虽然中经史最终并没有得到一个特别高的分数,但在这个过程中,对于当时老在知乎上我眼前晃悠的“内卷”这个词,算是有了比较初步的认识。

内卷(involution)这个词在社会领域的出现,更早的时候,其实是被Clifford Geertz应用于研究爪哇地区的农业状况。(Clifford Geertz, Agricultural Involution:The Process of Ecological Change in Indonesia, pp.80-82.)黄宗智将这个概念引入到了针对中国农村史的研究中。引入的目的是为了描述一种黄宗智所注意到的长三角地区的“过密型增长”(没有发展的增长)。

那么,这样一种没有发展的增长是什么样的呢?

故事从明清时期讲起。

“金秋玉立喜田丰,一片冰心自暖融。莫道花开如雪海,人间有我免寒穷。”

棉花、桑蚕在中国的大规模推广,作为经济作物,使得商业化在很大程度上得到了发展。那么,当商业化这一新生事物出现的时候,中国的生产方式又是怎么样受到冲击和改变的呢?

首先是家庭层面,在第一章《商业化与家庭生产》中,黄先生提出,随着棉花、桑树的种植,以及纺织业的发展,单位土地所需要的劳动力变得更加密集,而原有的男耕女织的家庭模式却并没有随之瓦解。相反,这反而还使得农业生产家庭化的内涵进一步地丰富了,而这样的生产方式调整自身的途径是:人口的增长,或者说剩余劳动力的投入。儿童、妇女、老人投入到了生产中,弥补了完成生产所需要的劳动力。

然后是经营农业。从历史数据上看,长三角地区的经营农业在经历了早期的繁荣之后,在18世纪走向了衰落,到20世纪时完全消失。这样的事实与一直以来“商业化促进经营农业的发展”的观点不符,也与同样是中国领土的华北地区的经验不一致。那么,为什么会发生这样的事情?

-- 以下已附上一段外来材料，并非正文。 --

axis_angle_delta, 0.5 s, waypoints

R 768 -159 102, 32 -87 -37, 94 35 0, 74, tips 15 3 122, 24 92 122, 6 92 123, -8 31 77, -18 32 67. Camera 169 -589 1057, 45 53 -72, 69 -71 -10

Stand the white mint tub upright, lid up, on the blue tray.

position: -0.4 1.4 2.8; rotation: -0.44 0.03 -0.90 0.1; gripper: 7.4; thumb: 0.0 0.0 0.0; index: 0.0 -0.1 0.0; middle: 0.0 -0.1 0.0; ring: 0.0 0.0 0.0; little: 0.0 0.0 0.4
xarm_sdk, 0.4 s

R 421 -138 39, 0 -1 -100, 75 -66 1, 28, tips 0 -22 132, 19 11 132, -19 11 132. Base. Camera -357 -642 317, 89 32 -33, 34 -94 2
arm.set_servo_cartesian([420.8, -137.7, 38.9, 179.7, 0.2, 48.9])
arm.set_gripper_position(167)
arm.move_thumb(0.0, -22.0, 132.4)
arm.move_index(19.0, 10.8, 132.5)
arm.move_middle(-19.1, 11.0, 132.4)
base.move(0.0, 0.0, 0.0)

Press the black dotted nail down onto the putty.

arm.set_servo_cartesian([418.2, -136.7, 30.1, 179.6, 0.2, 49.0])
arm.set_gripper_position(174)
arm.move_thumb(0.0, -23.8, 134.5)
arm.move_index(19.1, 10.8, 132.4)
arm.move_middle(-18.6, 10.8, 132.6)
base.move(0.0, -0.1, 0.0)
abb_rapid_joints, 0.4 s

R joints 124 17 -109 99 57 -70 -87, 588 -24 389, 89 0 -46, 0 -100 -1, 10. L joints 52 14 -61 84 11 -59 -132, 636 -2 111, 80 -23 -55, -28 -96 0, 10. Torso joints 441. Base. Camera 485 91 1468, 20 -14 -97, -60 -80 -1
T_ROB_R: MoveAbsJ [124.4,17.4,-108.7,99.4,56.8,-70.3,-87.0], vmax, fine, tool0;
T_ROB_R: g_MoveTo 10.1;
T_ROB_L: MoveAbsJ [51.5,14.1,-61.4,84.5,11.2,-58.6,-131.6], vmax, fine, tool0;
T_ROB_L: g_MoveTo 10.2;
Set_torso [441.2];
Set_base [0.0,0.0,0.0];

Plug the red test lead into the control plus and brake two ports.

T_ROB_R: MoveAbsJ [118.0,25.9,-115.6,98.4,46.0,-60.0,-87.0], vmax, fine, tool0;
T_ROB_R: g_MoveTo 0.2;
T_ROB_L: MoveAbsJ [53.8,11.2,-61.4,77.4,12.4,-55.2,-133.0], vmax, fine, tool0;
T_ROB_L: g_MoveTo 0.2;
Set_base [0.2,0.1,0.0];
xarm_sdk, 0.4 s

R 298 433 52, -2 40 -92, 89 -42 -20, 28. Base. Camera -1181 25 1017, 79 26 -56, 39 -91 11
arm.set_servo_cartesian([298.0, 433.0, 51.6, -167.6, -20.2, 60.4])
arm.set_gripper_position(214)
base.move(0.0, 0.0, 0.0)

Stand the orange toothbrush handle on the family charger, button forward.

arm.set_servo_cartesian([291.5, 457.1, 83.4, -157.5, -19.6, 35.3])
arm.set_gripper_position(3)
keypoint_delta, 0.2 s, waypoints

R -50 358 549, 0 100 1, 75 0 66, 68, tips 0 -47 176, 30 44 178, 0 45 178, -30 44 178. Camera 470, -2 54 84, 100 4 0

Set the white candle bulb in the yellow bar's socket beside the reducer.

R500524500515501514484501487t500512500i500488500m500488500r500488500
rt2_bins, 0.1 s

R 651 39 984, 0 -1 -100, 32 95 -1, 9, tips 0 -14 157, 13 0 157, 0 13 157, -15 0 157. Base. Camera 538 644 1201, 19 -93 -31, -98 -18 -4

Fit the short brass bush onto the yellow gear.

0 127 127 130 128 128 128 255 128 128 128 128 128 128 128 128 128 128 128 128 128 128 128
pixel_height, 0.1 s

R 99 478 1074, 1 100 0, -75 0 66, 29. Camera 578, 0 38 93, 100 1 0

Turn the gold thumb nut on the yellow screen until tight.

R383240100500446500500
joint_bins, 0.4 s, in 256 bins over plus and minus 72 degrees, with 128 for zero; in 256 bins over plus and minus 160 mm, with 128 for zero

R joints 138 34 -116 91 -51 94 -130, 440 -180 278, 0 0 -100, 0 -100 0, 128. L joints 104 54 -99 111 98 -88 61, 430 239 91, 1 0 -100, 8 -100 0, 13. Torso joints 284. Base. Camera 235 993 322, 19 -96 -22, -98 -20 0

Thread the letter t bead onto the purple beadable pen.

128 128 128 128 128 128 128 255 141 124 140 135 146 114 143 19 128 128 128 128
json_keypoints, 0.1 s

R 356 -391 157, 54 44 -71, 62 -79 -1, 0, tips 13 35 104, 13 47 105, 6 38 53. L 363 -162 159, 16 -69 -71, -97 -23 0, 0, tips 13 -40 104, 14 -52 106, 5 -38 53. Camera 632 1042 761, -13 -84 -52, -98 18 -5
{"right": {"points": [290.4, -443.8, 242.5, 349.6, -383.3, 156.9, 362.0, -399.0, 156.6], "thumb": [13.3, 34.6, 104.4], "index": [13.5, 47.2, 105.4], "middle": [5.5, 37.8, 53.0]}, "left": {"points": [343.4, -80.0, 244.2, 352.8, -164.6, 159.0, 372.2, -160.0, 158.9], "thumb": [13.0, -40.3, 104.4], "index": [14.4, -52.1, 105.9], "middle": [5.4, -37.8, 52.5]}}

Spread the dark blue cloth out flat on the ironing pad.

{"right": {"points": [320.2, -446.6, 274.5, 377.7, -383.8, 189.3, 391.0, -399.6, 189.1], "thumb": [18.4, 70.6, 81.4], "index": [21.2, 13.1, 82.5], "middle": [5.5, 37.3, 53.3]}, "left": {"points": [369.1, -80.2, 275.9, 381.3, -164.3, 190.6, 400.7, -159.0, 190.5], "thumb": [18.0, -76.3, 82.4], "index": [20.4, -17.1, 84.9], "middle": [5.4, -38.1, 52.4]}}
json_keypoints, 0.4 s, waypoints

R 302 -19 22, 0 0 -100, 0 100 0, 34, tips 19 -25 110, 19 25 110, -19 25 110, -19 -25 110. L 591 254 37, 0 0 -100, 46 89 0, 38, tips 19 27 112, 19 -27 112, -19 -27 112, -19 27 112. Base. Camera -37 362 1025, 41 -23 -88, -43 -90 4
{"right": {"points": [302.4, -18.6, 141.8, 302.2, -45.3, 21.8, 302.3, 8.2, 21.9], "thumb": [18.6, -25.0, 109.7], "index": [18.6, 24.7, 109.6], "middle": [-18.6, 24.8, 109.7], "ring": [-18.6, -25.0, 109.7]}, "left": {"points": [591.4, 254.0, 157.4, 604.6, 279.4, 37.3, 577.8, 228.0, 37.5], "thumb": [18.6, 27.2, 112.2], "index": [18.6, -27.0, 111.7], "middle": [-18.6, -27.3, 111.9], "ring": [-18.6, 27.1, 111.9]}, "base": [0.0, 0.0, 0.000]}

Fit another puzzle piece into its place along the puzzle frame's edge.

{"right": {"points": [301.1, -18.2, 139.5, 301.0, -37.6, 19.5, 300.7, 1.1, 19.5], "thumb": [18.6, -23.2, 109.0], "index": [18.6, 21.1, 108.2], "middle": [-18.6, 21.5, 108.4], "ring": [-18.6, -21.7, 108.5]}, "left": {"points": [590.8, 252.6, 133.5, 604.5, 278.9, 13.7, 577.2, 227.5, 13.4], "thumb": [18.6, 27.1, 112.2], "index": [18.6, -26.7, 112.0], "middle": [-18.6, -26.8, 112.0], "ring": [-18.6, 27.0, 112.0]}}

在商业高度发达的长三角地区,劳动力市场上出于种种原因,雇用机会出现了某种程度上的相对过剩,进而导致了雇佣工资的普遍上升,而地主因此也更倾向于租佣制。与之相伴而来的是普遍上升的地租。

由于壮年劳动力的相对稀缺,高地租和高工资水平,那时的长三角纺织商人估计很想讲一句“我太难了”。然而没关系,更难的还在后面:升级版的家庭农业的竞争。由于不依赖青壮年劳动力,而是依靠剩余劳动力,家庭农场往往不用支付这样的“高工资”,因此能够获得支付地租的能力。渐渐地,经营式的农场死在了与自然经济的竞争中。在第三章中,黄宗智指出,这样的增长在事实上增加了农业的产量,并提高了家庭收入。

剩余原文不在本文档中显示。